If these rebates were so 'anti-competitive', why wasnt AMD offering the same thing? Intel wasnt putting a gun to anyone's heads - they were just playing hardball. We arent talking a big corp vs a mom-and-pop store. These are two massive companies. It seems AMD just found it more cost effective to 'compete' in the realm of government regulation.

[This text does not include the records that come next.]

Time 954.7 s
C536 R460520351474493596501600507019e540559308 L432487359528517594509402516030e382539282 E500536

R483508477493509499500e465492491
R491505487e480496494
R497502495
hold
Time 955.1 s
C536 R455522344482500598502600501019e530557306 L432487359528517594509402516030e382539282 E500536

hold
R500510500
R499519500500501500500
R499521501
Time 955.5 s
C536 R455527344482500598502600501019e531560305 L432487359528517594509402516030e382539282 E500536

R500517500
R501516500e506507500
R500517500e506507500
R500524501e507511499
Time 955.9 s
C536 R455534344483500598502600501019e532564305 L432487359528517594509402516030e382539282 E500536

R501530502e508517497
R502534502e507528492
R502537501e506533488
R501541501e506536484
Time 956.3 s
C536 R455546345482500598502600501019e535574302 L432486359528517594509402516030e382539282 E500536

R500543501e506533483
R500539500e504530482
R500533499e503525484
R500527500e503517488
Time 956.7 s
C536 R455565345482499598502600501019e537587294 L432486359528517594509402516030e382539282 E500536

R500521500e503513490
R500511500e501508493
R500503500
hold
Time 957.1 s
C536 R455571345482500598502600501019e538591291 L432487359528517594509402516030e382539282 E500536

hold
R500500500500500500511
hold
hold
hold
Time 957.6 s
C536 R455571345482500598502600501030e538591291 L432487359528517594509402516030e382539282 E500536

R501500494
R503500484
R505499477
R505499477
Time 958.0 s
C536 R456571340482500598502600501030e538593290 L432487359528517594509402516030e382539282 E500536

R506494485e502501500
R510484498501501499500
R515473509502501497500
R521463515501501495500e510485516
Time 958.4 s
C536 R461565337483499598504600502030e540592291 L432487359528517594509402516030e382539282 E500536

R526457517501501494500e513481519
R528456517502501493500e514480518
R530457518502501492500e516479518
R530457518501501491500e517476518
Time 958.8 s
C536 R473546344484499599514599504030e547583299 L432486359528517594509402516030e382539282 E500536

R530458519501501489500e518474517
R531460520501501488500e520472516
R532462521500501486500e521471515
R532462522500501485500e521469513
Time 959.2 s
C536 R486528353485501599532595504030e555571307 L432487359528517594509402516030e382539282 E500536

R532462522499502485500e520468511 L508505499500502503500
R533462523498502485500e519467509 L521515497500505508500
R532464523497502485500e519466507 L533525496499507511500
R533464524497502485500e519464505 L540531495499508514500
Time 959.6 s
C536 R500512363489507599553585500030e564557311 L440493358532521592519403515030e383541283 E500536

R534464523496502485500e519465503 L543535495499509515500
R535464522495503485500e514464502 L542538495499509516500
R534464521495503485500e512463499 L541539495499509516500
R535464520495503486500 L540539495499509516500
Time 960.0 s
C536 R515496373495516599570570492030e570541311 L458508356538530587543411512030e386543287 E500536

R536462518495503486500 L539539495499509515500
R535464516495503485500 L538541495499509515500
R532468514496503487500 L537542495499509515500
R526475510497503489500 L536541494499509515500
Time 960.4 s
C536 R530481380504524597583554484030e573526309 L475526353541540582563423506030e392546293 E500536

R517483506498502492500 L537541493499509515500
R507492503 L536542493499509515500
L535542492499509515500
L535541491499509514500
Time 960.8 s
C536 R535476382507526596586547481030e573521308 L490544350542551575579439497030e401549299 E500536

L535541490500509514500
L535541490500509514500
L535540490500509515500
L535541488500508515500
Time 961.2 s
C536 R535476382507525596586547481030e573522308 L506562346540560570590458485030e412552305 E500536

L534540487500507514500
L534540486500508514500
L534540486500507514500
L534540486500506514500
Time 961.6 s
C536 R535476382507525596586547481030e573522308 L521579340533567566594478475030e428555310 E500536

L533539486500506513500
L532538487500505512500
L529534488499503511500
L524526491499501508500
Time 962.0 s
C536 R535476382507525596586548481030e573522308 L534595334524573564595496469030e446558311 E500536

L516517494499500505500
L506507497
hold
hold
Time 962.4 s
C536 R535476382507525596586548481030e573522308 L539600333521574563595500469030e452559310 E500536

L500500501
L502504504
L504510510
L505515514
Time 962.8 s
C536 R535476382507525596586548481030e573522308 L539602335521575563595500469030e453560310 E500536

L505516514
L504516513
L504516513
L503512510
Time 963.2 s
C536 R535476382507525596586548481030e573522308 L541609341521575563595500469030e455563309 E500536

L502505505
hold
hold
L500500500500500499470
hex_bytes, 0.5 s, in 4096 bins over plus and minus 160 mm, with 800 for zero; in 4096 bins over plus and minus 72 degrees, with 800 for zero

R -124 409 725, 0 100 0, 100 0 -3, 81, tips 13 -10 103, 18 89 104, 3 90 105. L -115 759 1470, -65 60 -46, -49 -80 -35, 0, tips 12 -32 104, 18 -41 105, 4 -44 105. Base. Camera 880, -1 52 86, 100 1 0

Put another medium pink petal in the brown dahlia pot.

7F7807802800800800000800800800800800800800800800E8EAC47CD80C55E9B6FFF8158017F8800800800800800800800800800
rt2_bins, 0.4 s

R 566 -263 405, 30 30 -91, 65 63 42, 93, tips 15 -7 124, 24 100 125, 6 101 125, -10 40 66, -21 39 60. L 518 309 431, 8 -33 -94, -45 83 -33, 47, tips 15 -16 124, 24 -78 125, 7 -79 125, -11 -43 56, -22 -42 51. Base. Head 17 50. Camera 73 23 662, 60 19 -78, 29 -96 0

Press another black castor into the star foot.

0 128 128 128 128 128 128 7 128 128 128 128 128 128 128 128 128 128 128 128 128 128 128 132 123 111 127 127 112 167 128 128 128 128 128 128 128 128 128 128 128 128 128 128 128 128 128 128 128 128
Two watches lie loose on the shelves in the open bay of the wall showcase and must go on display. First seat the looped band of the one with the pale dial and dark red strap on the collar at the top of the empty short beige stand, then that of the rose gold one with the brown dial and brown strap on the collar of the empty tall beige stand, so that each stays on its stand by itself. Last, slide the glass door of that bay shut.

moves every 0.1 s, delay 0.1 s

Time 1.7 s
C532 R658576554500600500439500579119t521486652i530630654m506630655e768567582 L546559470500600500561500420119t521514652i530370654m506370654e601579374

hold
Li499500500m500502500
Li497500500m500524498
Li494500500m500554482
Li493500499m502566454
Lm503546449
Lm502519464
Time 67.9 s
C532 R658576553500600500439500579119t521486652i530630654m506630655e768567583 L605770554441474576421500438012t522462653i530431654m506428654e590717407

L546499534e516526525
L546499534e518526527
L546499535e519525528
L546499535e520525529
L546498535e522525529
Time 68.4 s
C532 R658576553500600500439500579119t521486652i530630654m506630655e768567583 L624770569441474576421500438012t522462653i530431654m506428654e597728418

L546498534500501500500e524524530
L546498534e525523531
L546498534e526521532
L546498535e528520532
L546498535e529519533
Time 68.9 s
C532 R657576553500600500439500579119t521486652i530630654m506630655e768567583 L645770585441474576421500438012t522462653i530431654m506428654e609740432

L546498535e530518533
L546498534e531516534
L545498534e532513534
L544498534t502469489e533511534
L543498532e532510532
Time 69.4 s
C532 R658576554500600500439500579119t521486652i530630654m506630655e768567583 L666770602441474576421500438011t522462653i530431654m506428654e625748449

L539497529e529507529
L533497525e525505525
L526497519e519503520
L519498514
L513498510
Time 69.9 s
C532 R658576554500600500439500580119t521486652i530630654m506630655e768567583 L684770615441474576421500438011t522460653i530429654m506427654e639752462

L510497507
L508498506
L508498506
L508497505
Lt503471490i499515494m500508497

Honestly, I'd love to see Intel just pull out of the EU. And watch what happens to the prices of PCs there when AMD has a defacto monopoly and suddenly chips are in short supply. They wont do that, but they should.




RE: Competition
By mars777 on 5/13/2009 3:47:31 PM , Rating: 4
quote:
If these rebates were so 'anti-competitive', why wasnt AMD offering the same thing? Intel wasnt putting a gun to anyone's heads - they were just playing hardball


Let me give you an example:

- you are an OEM
- a am Intel and have 80% of market share
- John is AMD and has 15% of market share
- You sell roughly the same percentage of products as our marketshare
- I offer you 15% discount if you don't sell Johns stuff
(this is more than the profit from John)
- Do you reject?
(if you dont reject you sell the same amount of stuff because there is demand but you gain 15% more profit, I loose 15% profit but gain 15% marketshare and that covers it)
- If you don't reject, try this in the other way:
- Would you accept the same deal from someone who has 15% market share?
(that 15% from John equals somewhere like 3% of the profit from the other supplier... you loose profit)

Well, you just learned what does anticompetitive monopolistic behavior stand for.

Why is this illegal? Because consumers did not have choice to buy Johns stuff, and less choice means the only supplier can set prices higher. After that consumers loose money, not only choice.


RE: Competition
By mars777 on 5/13/2009 4:54:25 PM , Rating: 2
And if there is no choice, customers will still buy the product offered since they need it, no matter the price.

There is to note that the increased price is only transferred to the customer, not you. Since you gain more margin if the prices increase.


RE: Competition
By foolsgambit11 on 5/13/2009 5:07:05 PM , Rating: 2
quote:
If these rebates were so 'anti-competitive', why wasnt AMD offering the same thing?
Because AMD didn't have the market share to offer the same thing. They couldn't have provided 100% of Dell's chips to begin with, most likely, but more to the point, a company like HP could survive without any AMD in their lineup, but they wouldn't without any Intel. Because of Intel's market position. That's why this is an anti-trust issue. Intel used its market position to engage in anti-competitve business practices. They used their market position to keep other businesses (especially AMD) from gaining market share.

Exclusive contracts aren't by definition illegal. But coupled with a sufficiently large share of the market, they can be, since that position effectively coerces the other party in the contract into entering said contract.